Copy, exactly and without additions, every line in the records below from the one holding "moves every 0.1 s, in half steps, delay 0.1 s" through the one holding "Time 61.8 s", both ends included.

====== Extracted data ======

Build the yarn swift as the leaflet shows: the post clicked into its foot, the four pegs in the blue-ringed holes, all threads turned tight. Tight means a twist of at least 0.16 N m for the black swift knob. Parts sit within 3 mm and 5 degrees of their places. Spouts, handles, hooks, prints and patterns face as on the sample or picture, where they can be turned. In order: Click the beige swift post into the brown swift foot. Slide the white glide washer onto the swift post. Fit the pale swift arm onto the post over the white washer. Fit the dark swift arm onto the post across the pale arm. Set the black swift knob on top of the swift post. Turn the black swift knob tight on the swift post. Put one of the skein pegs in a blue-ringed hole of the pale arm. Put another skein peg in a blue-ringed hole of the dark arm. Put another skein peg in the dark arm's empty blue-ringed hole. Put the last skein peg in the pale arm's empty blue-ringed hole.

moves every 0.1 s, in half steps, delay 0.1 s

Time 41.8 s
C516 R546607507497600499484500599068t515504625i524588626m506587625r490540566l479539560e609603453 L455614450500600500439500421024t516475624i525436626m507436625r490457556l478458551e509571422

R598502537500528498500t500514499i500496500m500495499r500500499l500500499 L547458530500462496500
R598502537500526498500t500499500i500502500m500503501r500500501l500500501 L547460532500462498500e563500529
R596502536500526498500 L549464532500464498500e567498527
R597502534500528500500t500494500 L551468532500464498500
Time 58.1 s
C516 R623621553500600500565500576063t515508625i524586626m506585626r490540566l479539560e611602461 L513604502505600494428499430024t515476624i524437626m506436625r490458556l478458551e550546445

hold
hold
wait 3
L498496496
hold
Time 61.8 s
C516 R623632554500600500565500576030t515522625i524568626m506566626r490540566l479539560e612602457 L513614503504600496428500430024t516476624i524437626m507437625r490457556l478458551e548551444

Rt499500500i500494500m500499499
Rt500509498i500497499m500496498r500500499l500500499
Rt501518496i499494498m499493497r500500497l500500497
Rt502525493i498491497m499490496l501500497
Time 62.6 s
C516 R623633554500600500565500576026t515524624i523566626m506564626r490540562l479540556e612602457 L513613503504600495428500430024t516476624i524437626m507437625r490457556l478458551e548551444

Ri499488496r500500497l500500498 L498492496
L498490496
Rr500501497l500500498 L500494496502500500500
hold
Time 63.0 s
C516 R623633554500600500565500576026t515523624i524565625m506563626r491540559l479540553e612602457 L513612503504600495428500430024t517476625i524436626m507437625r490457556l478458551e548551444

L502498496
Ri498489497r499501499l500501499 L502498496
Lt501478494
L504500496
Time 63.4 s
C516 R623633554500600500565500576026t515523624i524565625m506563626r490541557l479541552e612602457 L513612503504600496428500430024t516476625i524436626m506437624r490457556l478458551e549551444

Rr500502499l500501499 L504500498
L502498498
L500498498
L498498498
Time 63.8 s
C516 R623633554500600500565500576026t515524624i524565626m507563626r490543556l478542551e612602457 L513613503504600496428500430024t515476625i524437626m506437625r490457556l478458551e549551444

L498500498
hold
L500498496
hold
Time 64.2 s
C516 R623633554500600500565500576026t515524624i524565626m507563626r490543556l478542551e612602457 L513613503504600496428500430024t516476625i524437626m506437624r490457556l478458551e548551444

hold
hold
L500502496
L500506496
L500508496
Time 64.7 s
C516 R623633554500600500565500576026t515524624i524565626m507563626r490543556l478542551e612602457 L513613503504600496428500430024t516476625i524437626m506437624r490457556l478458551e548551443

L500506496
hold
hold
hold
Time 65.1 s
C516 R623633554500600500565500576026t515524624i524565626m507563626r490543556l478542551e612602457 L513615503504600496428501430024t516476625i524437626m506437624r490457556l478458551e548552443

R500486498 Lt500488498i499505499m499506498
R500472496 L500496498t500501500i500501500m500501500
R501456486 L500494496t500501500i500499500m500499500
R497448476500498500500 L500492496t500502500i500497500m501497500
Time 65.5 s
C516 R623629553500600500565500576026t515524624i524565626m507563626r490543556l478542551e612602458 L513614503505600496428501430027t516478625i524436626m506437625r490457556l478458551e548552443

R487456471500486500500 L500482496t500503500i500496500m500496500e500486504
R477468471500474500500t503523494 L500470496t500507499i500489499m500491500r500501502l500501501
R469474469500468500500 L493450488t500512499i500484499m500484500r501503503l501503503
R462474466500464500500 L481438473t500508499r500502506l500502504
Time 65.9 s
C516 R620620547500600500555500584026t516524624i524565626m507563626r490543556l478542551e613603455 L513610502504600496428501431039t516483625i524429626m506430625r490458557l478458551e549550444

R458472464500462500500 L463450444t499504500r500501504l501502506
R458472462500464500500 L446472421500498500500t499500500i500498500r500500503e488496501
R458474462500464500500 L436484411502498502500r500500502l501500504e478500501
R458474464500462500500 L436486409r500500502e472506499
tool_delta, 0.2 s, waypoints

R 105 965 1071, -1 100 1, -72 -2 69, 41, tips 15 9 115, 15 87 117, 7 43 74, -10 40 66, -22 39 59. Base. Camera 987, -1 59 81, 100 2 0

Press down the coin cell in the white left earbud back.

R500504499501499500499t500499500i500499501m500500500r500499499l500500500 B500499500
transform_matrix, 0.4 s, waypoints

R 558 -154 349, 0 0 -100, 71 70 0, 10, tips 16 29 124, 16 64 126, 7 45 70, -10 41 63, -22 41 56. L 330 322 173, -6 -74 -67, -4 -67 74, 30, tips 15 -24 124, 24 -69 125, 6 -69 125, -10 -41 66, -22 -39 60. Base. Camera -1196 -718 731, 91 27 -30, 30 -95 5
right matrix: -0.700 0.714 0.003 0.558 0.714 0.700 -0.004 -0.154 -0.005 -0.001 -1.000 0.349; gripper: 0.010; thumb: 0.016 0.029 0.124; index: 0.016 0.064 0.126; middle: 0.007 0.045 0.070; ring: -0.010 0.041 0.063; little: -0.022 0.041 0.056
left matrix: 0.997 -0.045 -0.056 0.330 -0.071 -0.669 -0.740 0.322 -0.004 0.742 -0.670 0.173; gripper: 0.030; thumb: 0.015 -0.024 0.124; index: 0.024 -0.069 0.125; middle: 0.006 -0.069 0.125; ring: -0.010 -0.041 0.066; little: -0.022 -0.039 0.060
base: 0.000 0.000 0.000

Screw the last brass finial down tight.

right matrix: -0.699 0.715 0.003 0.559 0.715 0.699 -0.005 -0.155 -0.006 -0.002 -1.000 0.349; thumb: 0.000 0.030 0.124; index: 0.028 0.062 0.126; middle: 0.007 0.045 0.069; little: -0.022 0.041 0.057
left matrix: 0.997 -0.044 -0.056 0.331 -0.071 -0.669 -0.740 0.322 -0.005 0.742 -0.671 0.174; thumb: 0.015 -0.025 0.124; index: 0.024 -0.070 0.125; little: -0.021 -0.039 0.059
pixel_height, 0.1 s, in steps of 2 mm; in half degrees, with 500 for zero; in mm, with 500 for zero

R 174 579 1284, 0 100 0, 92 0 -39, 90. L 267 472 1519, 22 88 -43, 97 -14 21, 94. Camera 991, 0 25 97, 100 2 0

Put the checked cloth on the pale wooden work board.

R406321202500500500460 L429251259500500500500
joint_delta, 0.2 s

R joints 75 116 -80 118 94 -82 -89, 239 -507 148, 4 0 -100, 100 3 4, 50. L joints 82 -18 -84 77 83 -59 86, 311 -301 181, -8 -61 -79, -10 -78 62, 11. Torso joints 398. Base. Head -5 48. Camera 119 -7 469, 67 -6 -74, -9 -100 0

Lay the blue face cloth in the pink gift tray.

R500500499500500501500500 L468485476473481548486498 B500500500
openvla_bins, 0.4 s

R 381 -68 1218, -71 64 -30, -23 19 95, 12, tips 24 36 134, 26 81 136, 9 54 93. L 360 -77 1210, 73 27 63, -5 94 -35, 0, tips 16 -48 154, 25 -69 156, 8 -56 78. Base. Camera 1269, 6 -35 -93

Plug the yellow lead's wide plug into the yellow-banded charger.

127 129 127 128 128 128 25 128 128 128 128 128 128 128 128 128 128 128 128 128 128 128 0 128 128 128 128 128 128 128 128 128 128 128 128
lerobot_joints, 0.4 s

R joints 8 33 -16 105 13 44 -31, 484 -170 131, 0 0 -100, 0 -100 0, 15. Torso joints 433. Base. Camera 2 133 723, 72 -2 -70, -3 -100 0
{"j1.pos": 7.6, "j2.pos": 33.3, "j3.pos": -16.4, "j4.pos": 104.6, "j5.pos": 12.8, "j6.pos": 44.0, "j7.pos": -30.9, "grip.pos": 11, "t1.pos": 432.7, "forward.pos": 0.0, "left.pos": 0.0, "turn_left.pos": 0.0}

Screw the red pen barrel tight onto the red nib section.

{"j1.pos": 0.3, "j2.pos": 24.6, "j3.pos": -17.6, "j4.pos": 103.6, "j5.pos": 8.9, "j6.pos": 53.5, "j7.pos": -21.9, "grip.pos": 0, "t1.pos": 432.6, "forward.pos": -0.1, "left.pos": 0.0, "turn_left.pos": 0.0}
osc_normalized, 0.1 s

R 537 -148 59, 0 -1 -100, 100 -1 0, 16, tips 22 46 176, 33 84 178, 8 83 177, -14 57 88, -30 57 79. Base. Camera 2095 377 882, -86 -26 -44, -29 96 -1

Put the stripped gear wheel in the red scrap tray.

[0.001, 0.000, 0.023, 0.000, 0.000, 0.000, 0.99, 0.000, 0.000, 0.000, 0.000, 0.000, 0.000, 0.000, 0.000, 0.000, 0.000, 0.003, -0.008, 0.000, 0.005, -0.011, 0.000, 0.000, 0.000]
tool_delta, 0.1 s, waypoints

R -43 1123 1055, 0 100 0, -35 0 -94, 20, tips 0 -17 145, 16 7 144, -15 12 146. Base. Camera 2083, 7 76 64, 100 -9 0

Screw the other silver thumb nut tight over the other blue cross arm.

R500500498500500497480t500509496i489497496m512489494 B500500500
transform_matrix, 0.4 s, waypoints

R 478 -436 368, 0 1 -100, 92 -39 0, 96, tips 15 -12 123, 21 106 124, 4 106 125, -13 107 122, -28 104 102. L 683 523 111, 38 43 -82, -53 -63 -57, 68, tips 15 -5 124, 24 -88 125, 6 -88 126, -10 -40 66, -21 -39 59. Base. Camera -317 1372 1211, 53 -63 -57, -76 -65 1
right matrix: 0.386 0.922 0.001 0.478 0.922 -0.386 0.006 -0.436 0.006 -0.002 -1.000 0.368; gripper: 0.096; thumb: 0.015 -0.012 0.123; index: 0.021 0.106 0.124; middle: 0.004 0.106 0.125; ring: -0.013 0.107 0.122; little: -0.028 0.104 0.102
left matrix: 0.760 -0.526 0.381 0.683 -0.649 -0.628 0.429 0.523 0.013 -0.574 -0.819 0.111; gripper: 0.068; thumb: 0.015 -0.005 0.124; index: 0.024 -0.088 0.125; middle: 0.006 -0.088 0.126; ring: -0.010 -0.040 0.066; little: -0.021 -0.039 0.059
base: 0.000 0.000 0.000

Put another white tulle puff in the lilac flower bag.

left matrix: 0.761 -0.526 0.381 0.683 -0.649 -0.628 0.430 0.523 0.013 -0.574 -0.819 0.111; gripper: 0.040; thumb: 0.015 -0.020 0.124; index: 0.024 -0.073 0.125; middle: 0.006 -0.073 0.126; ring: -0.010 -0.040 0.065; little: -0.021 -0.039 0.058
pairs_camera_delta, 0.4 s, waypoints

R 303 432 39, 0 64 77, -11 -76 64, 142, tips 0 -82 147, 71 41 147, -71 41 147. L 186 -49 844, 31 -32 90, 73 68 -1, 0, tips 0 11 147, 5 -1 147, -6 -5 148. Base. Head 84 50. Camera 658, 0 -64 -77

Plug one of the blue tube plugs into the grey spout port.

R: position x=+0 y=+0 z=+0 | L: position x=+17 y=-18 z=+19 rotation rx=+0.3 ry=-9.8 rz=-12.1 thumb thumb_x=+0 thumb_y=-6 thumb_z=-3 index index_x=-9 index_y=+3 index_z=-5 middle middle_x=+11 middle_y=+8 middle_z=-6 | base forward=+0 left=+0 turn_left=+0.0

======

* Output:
moves every 0.1 s, in half steps, delay 0.1 s

Time 41.8 s
C516 R546607507497600499484500599068t515504625i524588626m506587625r490540566l479539560e609603453 L455614450500600500439500421024t516475624i525436626m507436625r490457556l478458551e509571422

R598502537500528498500t500514499i500496500m500495499r500500499l500500499 L547458530500462496500
R598502537500526498500t500499500i500502500m500503501r500500501l500500501 L547460532500462498500e563500529
R596502536500526498500 L549464532500464498500e567498527
R597502534500528500500t500494500 L551468532500464498500
Time 58.1 s
C516 R623621553500600500565500576063t515508625i524586626m506585626r490540566l479539560e611602461 L513604502505600494428499430024t515476624i524437626m506436625r490458556l478458551e550546445

hold
hold
wait 3
L498496496
hold
Time 61.8 s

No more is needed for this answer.